Mientras que el término "sexo" hace referencia a las diferencias biológicas entre hombres y mujeres, "género" describe los roles, las funciones, los derechos y las responsabilidades establecidas por la sociedad y que las comunidades y sociedades consideran apropiados tanto para los hombres como para las mujeres. Esta serie de supuestos, construidos a partir de las diferencias biológicas entre hombres y mujeres, crean las identidades de género y contribuyen, a su vez, a la discriminación de género.

Al tratarse de una elaboración social, el género es un concepto muy difuso. No sólo cambia con el tiempo, sino también de una cultura a otra y entre los diversos grupos dentro de una misma cultura. En consecuencia, las diferencias son una construcción social y no una característica esencial de individuos o grupos y, por lo tanto, las desigualdades y los desequilibrios de poder no son un resultado "natural" de las diferencias biológicas.8

Para lograr la igualdad y la no discriminación existe la obligación por parte de los poderes públicos de promover condiciones que sean reales y efectivas, como se desprende de los artículos 8o. y 9o. de la ley, que señalan la actuación de los distintos niveles del Estado: "Artículo 8o. La Federación, los estados, el Distrito Federal y los municipios establecerán las bases de coordinación para la integración y funcionamiento del Sistema Nacional para la Igualdad entre Mujeres y Hombres".
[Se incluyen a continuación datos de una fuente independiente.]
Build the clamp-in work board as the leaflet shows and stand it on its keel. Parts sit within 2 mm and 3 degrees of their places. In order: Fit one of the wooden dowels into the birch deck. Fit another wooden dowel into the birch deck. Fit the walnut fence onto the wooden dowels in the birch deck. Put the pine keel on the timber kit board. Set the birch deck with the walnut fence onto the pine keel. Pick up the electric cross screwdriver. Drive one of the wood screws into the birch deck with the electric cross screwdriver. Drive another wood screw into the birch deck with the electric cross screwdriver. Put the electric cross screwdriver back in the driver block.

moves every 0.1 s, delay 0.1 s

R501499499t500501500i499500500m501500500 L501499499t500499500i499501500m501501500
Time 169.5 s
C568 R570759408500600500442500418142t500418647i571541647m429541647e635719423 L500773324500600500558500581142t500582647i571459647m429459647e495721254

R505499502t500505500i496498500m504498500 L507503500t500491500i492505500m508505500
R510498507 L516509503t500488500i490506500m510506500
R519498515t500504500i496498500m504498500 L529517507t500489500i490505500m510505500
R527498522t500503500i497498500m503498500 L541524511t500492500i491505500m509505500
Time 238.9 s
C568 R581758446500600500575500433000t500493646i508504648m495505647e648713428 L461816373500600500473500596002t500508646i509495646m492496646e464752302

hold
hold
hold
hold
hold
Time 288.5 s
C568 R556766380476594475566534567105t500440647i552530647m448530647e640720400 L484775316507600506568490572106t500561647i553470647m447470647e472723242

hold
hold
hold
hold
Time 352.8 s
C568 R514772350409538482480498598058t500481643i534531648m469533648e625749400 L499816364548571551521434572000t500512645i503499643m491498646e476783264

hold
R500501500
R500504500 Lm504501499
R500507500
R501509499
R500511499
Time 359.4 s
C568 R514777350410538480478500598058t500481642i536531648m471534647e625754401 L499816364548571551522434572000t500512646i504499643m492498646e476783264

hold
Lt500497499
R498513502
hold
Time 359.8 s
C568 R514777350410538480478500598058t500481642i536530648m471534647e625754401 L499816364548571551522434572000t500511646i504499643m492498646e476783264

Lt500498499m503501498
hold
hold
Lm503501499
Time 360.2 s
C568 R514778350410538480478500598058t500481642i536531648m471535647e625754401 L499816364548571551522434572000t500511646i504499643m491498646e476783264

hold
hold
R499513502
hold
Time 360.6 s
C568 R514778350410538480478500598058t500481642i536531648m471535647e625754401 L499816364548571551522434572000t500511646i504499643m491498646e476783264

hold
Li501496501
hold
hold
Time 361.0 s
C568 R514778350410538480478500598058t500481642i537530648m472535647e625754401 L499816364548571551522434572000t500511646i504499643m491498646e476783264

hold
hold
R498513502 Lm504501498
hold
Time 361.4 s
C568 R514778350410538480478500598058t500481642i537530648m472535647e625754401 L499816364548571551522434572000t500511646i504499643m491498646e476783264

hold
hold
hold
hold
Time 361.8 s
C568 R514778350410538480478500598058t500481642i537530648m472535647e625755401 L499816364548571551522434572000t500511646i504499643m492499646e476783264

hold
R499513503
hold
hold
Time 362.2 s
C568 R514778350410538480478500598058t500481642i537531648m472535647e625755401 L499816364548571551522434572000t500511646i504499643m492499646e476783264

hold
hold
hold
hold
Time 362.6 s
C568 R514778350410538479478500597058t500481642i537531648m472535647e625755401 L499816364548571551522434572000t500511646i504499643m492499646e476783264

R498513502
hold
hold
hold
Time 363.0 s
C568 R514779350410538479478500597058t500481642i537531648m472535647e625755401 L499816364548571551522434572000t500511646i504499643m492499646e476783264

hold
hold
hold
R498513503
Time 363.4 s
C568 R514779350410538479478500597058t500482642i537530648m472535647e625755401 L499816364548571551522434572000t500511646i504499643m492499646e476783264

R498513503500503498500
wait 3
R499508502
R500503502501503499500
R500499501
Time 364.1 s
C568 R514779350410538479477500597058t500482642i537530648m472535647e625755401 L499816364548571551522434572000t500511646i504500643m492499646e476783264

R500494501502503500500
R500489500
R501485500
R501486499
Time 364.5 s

Y entre las funciones fundamentales para el logro de este objetivo se plantea:

Artículo 9o. [...]

I. Fortalecer sus funciones y atribuciones en materia de igualdad;

II. Establecer mecanismos de coordinación para lograr la transversalidad de la perspectiva de género en la función pública nacional;

III. Impulsar la vinculación interinstitucional en el marco del Sistema;

IV. Coordinar las tareas en materia de igualdad mediante acciones específicas y, en su caso, afirmativas que contribuyan a una estrategia nacional, y

V. Proponer iniciativas y políticas de cooperación para el desarrollo de mecanismos de participación igualitaria de mujeres y hombres, en los ámbitos de la economía, toma de decisiones y en la vida social, cultural y civil.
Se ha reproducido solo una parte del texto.